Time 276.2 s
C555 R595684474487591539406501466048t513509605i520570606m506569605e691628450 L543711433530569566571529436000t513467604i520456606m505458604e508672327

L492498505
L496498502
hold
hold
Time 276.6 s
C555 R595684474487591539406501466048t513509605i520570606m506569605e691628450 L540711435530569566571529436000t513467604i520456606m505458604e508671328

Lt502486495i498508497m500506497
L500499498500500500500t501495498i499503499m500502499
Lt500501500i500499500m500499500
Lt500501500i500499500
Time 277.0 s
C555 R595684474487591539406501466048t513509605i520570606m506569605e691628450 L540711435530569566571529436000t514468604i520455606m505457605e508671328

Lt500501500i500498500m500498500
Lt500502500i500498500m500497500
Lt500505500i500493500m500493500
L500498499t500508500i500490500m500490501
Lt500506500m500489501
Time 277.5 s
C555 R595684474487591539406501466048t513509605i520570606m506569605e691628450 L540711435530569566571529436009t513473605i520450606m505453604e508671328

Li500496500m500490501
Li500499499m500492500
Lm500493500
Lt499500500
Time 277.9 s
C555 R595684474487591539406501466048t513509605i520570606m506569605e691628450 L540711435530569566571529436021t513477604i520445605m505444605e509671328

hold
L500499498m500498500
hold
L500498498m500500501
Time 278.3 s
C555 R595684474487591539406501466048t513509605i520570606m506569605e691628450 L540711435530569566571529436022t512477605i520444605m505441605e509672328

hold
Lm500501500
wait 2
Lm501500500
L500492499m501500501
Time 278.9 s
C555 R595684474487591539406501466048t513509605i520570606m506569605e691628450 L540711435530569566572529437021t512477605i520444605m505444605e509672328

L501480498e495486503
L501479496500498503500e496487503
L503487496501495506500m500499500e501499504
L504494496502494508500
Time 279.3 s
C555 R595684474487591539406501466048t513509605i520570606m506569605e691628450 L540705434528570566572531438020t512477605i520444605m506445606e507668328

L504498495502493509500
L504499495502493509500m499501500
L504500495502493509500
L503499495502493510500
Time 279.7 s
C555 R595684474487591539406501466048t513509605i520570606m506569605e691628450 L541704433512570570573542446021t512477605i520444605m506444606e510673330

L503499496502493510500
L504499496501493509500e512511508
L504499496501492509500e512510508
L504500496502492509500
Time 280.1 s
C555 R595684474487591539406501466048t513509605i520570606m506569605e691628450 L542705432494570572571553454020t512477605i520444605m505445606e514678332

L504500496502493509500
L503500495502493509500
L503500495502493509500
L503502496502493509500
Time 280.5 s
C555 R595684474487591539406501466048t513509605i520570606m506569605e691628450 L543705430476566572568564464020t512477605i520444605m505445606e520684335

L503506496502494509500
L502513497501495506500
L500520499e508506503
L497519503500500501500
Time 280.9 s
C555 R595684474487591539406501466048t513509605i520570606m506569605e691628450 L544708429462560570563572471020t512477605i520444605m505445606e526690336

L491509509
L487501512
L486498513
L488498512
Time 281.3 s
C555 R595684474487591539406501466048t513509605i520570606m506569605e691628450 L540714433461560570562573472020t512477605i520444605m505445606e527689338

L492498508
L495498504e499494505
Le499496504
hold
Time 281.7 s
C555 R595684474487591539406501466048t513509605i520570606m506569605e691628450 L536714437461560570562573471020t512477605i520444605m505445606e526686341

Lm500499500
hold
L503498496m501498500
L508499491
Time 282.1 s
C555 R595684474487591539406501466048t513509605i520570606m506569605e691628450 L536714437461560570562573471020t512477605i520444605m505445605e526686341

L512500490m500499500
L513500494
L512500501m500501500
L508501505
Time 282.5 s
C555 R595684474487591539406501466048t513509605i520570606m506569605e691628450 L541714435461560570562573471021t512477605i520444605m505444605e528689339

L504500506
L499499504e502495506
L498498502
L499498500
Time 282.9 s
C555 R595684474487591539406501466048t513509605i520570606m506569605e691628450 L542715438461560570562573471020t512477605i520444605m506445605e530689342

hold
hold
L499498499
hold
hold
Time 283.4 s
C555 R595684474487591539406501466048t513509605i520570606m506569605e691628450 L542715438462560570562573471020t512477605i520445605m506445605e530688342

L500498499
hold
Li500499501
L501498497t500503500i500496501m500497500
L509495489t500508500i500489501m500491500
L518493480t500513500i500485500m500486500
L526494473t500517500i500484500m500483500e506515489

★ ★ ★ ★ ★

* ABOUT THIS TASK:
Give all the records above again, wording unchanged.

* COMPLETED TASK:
Time 276.2 s
C555 R595684474487591539406501466048t513509605i520570606m506569605e691628450 L543711433530569566571529436000t513467604i520456606m505458604e508672327

L492498505
L496498502
hold
hold
Time 276.6 s
C555 R595684474487591539406501466048t513509605i520570606m506569605e691628450 L540711435530569566571529436000t513467604i520456606m505458604e508671328

Lt502486495i498508497m500506497
L500499498500500500500t501495498i499503499m500502499
Lt500501500i500499500m500499500
Lt500501500i500499500
Time 277.0 s
C555 R595684474487591539406501466048t513509605i520570606m506569605e691628450 L540711435530569566571529436000t514468604i520455606m505457605e508671328

Lt500501500i500498500m500498500
Lt500502500i500498500m500497500
Lt500505500i500493500m500493500
L500498499t500508500i500490500m500490501
Lt500506500m500489501
Time 277.5 s
C555 R595684474487591539406501466048t513509605i520570606m506569605e691628450 L540711435530569566571529436009t513473605i520450606m505453604e508671328

Li500496500m500490501
Li500499499m500492500
Lm500493500
Lt499500500
Time 277.9 s
C555 R595684474487591539406501466048t513509605i520570606m506569605e691628450 L540711435530569566571529436021t513477604i520445605m505444605e509671328

hold
L500499498m500498500
hold
L500498498m500500501
Time 278.3 s
C555 R595684474487591539406501466048t513509605i520570606m506569605e691628450 L540711435530569566571529436022t512477605i520444605m505441605e509672328

hold
Lm500501500
wait 2
Lm501500500
L500492499m501500501
Time 278.9 s
C555 R595684474487591539406501466048t513509605i520570606m506569605e691628450 L540711435530569566572529437021t512477605i520444605m505444605e509672328

L501480498e495486503
L501479496500498503500e496487503
L503487496501495506500m500499500e501499504
L504494496502494508500
Time 279.3 s
C555 R595684474487591539406501466048t513509605i520570606m506569605e691628450 L540705434528570566572531438020t512477605i520444605m506445606e507668328

L504498495502493509500
L504499495502493509500m499501500
L504500495502493509500
L503499495502493510500
Time 279.7 s
C555 R595684474487591539406501466048t513509605i520570606m506569605e691628450 L541704433512570570573542446021t512477605i520444605m506444606e510673330

L503499496502493510500
L504499496501493509500e512511508
L504499496501492509500e512510508
L504500496502492509500
Time 280.1 s
C555 R595684474487591539406501466048t513509605i520570606m506569605e691628450 L542705432494570572571553454020t512477605i520444605m505445606e514678332

L504500496502493509500
L503500495502493509500
L503500495502493509500
L503502496502493509500
Time 280.5 s
C555 R595684474487591539406501466048t513509605i520570606m506569605e691628450 L543705430476566572568564464020t512477605i520444605m505445606e520684335

L503506496502494509500
L502513497501495506500
L500520499e508506503
L497519503500500501500
Time 280.9 s
C555 R595684474487591539406501466048t513509605i520570606m506569605e691628450 L544708429462560570563572471020t512477605i520444605m505445606e526690336

L491509509
L487501512
L486498513
L488498512
Time 281.3 s
C555 R595684474487591539406501466048t513509605i520570606m506569605e691628450 L540714433461560570562573472020t512477605i520444605m505445606e527689338

L492498508
L495498504e499494505
Le499496504
hold
Time 281.7 s
C555 R595684474487591539406501466048t513509605i520570606m506569605e691628450 L536714437461560570562573471020t512477605i520444605m505445606e526686341

Lm500499500
hold
L503498496m501498500
L508499491
Time 282.1 s
C555 R595684474487591539406501466048t513509605i520570606m506569605e691628450 L536714437461560570562573471020t512477605i520444605m505445605e526686341

L512500490m500499500
L513500494
L512500501m500501500
L508501505
Time 282.5 s
C555 R595684474487591539406501466048t513509605i520570606m506569605e691628450 L541714435461560570562573471021t512477605i520444605m505444605e528689339

L504500506
L499499504e502495506
L498498502
L499498500
Time 282.9 s
C555 R595684474487591539406501466048t513509605i520570606m506569605e691628450 L542715438461560570562573471020t512477605i520444605m506445605e530689342

hold
hold
L499498499
hold
hold
Time 283.4 s
C555 R595684474487591539406501466048t513509605i520570606m506569605e691628450 L542715438462560570562573471020t512477605i520445605m506445605e530688342

L500498499
hold
Li500499501
L501498497t500503500i500496501m500497500
L509495489t500508500i500489501m500491500
L518493480t500513500i500485500m500486500
L526494473t500517500i500484500m500483500e506515489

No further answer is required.